I have my own list of must-watch movies that are added on to each week. I’ve now crossed two off my list, both of which were great films with the occasional plot twists. These are the kinds of plots that take unforeseen twists and turns, and manipulates the way a viewer follows the story, with the occasional squealing in their seats.
I have never read the book by Dan Brown, but through the recommendations from friends, Angels and Demons was then added on my list. I have just recently viewed the film, directed by Ron Howard, and I thought that it was a successfully suspenseful and enthralling watch. Someone told me that the book was better than the movie, but then again, who hasn’t said that? For those who don’t know what the story is about:
“Angels and Demons re-teams director Ron Howard and star Tom Hanks for the sequel to their international blockbuster adaptation of Dan Brown‘s novel The Da Vinci Code. Although the book Angels and Demons was written before the novel The Da Vinci Code, the movie transpires after the events of the earlier movie. Hanks stars as professor Robert Langdon, the most respected symbologist in the United States, who uses his knowledge in order to decode a symbol on the skin of a murder victim. The clues put him on the trail of an international conspiracy involving the Catholic Church. Ewan McGregor and Ayelet Zurer also star in the Sony Pictures production.” – synopsis by Perry Seibert, All Movie Guide ~ http://www.fandango.com
The movie definitely manipulated the way I thought, shocking me with every surprise. For a fictitious plot, I’d say it was a story well-written and if I didn’t know that this was fictional, I’d believe it to be a real event in history.
Next on my list was Big Nothing, a movie that was created in 2007 and directed by Jean-Baptiste Andrea. I’ve laughed numerous times in this movie, as it definitely falls under the category of black humor. Besides the plot, they have interesting cinematography at times as well. In the beginning of the movie, the song Theme from Blinking Lights by the Eels playing and a shot of the suburbs upside down and then turn right side up, and it made me wonder why. I learn later on that this shot is because it’s the POV of a little girl on the swings, which I thought was a great way to make the audience think. Click here and watch at 1:25 to see what I’m talking about. The movie soundtracks I thought also matched the quirkiness of the movie, a lot of their music was by the Eels. I’d say that this movie is a very sweet and eccentric murder-blackmail story, a movie I most definitely enjoyed watching. Starring David Schwimmer (Ross Geller from Friends) and Simon Pegg (Dennis from Run Fatboy Run) this movie is, as their tag-line says, “A comedy that gets away with murder.”
“Director Jean-Baptiste Andrea’s wicked, jet-black comic thriller Big Nothing stars Friends mainstay David Schwimmer as Charlie Wood, a onetime American professor … As the story opens, Charlie takes a job as a telephone operator at an Information Technology call support center, but is promptly fired for making offensive comments to a customer.

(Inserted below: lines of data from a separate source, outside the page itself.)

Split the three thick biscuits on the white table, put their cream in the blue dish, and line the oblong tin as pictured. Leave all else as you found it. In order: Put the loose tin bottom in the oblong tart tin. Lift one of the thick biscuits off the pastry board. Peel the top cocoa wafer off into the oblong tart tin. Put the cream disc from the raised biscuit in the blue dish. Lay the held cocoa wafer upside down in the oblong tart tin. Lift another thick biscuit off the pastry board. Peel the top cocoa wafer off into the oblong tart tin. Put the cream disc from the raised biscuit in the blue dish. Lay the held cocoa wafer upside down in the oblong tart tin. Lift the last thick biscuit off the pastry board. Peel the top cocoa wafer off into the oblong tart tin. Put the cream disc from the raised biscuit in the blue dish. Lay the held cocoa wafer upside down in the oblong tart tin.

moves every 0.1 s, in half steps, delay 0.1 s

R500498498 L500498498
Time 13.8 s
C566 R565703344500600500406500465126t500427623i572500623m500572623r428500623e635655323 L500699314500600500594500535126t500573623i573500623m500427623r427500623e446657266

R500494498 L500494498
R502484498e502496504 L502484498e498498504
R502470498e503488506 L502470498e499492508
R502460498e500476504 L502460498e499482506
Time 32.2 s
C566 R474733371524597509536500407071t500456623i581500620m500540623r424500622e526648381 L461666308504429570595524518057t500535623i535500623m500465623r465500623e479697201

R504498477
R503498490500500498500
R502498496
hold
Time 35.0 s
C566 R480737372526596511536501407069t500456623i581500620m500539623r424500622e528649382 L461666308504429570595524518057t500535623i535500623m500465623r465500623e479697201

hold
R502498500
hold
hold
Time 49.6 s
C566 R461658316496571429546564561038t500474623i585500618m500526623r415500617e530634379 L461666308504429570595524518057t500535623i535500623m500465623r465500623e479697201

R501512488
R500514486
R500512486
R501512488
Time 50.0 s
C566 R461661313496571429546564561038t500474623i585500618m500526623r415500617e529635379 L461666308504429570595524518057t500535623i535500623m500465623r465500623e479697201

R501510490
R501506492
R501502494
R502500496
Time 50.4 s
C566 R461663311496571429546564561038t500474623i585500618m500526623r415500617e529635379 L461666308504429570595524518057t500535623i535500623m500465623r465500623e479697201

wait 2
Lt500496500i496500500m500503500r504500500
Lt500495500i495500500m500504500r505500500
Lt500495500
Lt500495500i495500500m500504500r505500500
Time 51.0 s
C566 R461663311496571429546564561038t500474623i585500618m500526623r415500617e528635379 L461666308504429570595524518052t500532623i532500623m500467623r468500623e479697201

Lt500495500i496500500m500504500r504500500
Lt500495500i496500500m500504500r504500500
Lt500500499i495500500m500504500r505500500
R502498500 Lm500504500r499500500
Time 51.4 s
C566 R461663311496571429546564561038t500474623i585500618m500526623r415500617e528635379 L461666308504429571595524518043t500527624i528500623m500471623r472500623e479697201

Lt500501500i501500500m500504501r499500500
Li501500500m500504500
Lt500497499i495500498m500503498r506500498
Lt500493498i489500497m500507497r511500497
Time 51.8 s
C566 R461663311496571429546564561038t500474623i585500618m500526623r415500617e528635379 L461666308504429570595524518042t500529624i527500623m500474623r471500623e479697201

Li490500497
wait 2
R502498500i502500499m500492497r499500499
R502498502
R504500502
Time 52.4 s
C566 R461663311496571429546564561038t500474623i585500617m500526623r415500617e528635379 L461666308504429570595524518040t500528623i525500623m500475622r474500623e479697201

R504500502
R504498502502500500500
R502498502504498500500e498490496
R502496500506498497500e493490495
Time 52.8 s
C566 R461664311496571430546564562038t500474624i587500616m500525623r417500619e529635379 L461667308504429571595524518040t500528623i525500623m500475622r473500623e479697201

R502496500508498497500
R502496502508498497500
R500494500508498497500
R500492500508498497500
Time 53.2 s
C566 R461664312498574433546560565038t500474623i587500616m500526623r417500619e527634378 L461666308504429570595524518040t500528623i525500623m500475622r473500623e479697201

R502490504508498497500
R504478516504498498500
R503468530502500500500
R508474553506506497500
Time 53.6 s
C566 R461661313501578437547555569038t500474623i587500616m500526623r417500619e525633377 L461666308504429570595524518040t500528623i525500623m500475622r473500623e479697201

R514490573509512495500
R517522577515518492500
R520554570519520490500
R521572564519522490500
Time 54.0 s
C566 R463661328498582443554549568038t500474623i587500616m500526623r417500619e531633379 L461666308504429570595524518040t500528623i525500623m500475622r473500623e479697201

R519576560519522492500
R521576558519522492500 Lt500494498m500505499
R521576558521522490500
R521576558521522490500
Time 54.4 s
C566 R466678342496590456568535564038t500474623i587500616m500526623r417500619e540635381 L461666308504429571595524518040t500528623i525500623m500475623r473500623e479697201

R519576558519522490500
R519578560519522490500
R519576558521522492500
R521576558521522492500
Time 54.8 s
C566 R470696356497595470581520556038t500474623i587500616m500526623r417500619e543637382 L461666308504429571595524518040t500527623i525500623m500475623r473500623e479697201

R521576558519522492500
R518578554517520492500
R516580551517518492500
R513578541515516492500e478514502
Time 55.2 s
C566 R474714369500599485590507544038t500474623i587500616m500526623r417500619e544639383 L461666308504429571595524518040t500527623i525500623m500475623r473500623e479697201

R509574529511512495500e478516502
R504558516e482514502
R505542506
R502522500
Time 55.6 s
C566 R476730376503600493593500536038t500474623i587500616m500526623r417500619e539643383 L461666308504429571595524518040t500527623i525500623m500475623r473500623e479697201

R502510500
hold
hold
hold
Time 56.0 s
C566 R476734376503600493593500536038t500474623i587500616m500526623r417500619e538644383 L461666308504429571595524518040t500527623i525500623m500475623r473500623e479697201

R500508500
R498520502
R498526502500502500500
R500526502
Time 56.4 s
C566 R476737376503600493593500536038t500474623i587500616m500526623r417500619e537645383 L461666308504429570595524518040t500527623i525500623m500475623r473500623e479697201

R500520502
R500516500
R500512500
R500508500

One of Charlie’s shadier co-workers, Gus Dickinson (Simon Pegg) wheedles him into his plan to blackmail a priest, Rev. Smalls (Mitchell Mullen) by using “inside” information from the company that demonstrates the minister’s obsession with Internet porn. Thus begins an endless series of Mametian twists and turns involving double-cross, mistaken identity, forced drownings, poisonings, infidelities and cold-blooded mariticide, as the men attempt to collect on the money but run head-first into one outrageous conflict after another…” -synopsis by Nathan Southern, All Movie Guide ~ http://www.fandango.com
I’d list down the twists I’ve found in the plot, but then I’d have to spoil parts of the movie, and if there’s one thing I don’t like doing, it’s spoiling a movie for others. I’ve decided to just review these movies and recommend them for anybody that enjoy surprises and the love unexpected.